Orada da üstün başarılarından sebeple değil; orman yangınları; dolayısıyla yetersizliği yanında, bir de nobran diliyle…
Bize Lütfediyorlar
Marmaris’teki orman yangını neredeyse haftasını doldurmakta. Bakanlık ise polemiklerle, geçen seneden beri almadıkları dersleriyle gündemde…
Vahit Kirişci, “Sizler için yolları, köprüleri, barajları, hastaneleri yapan bir iktidarın, bu uçakları (gece görüşlü) da almaması gibi bir şey asla düşünülemez” açıklamasıyla; bir rahata kavuştuk, ferahladık ki öyle böyle değil…
Önce müjdesinden(!) başlayalım. Geçen seneden beri, neden alınmadı? İlle de yangın sezonunu mu beklemeliydiniz? Hektarlarca ormanların yok olması mı gerekliydi?
Hem acele etmeyin! Nasılsa sezon yeni, birkaç yer, binlerce dekar daha yanar; alırsınız bir ara…
Sık boğaz eden mi var? Aramızda üç beş yangının, telef olan canlıların; yitip giden tabiatın lafımı olur ki?

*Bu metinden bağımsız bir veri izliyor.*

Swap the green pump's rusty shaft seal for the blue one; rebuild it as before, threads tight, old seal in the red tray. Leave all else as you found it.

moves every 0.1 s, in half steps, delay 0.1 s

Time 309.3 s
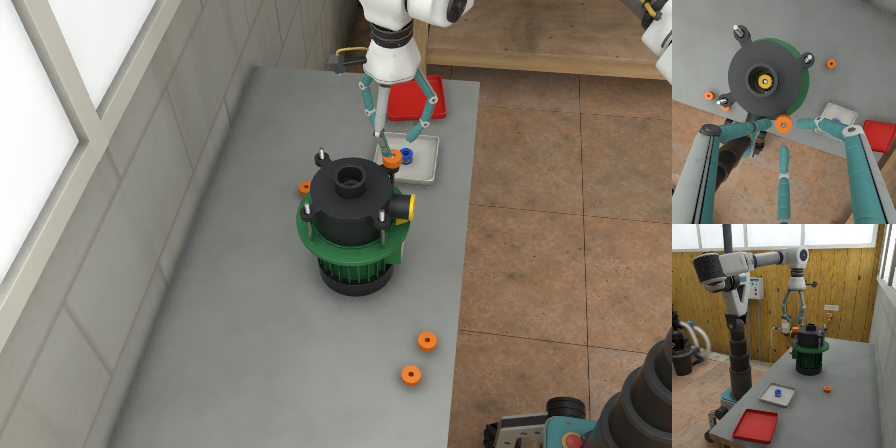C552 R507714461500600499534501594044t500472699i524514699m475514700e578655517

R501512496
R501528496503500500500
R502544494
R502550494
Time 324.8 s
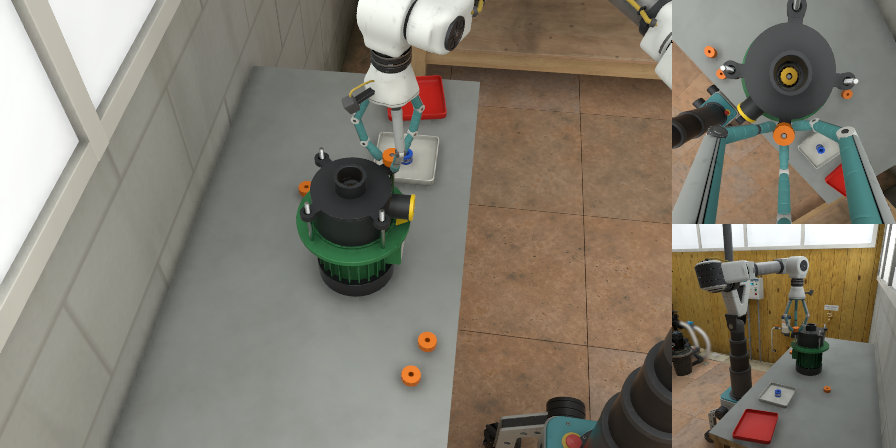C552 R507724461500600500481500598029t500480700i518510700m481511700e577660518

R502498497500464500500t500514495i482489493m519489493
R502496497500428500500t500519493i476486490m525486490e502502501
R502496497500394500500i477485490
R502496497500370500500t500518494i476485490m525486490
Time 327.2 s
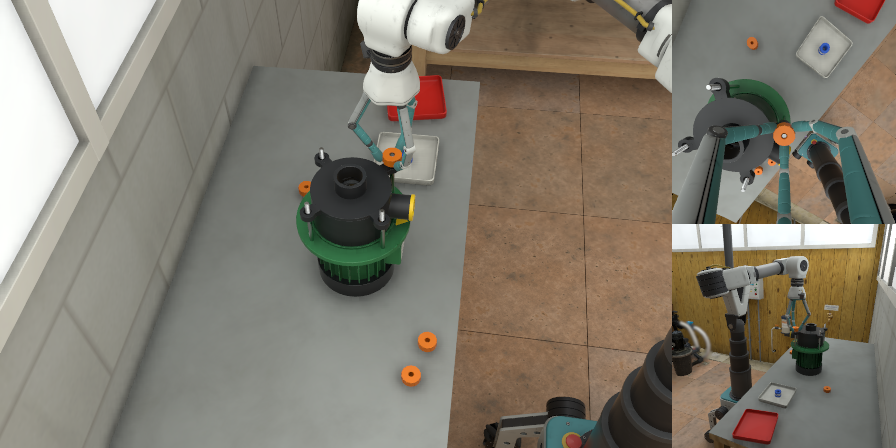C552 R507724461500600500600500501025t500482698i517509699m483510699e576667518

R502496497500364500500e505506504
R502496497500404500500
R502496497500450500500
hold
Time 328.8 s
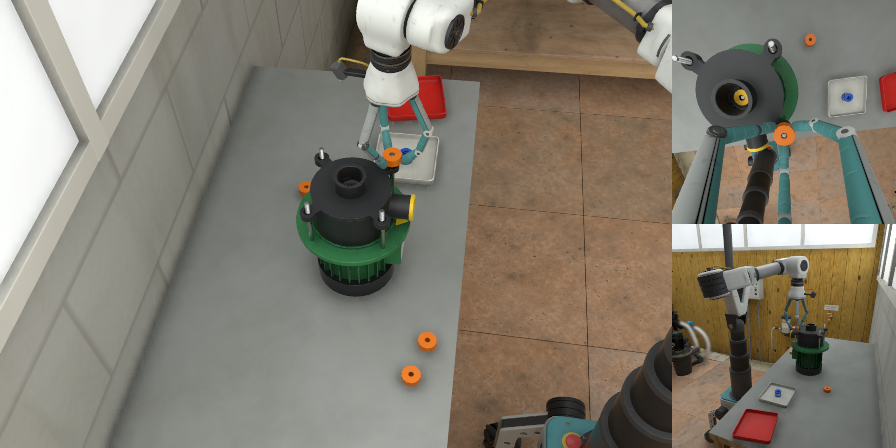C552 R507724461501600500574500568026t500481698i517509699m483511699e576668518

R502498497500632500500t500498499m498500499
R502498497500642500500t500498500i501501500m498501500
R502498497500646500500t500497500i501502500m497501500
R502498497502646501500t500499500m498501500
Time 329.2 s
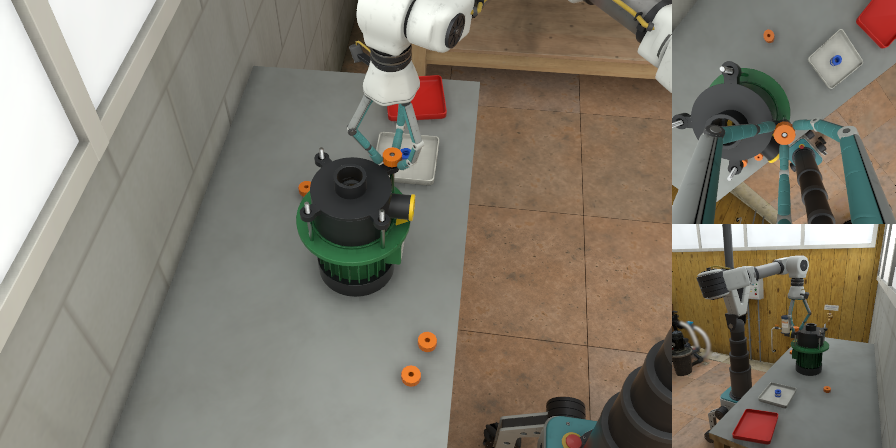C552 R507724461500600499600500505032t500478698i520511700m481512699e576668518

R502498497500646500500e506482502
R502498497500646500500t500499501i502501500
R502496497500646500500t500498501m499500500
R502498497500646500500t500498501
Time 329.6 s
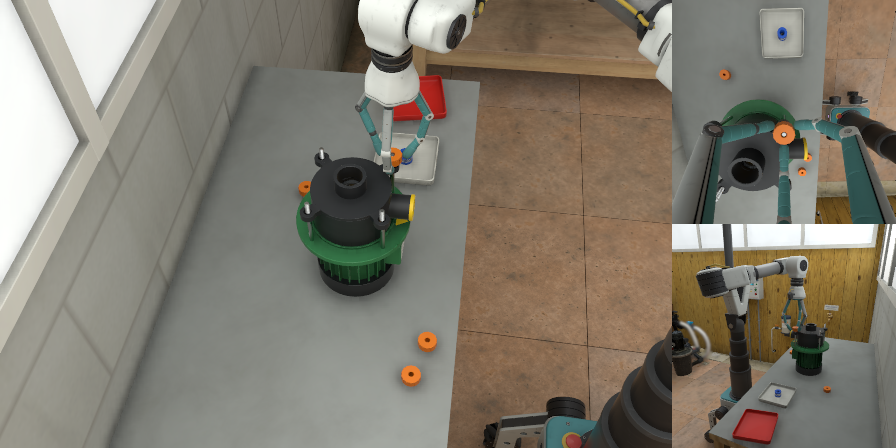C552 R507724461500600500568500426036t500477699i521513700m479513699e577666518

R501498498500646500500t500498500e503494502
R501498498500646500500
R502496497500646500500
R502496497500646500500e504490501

Ama lütfen, siz böyle yüce gönüllü davranınca; biz üzülüyor, mahcup da oluyoruz… Bunca iyiliğinizi, inceliğinizi, hakkınızı nasıl öderiz ki?
Biz Kimciyiz, Neciyiz Ki?
Vatandaş, yurttaş mı, o ne ola ki? Bizlerin devlete kaç kuruşluk kârı var hem? Yan gelir yatar, üstüne ekmeklerini yer; bir de hiçbir şeyleri beğenmeyiz…
Sayın Kirişci, bay bakan bey; belki bilmiyorsunuzdur yahut hafızanın sizleri yanıltıyordur; bize bahşetmiyorsunuz, yaptık ettik dediklerinizi, ceplerinizden yaptırmıyorsunuz, kapınızda ırgat beslemiyorsunuz; vergilerimizle yapılıyor…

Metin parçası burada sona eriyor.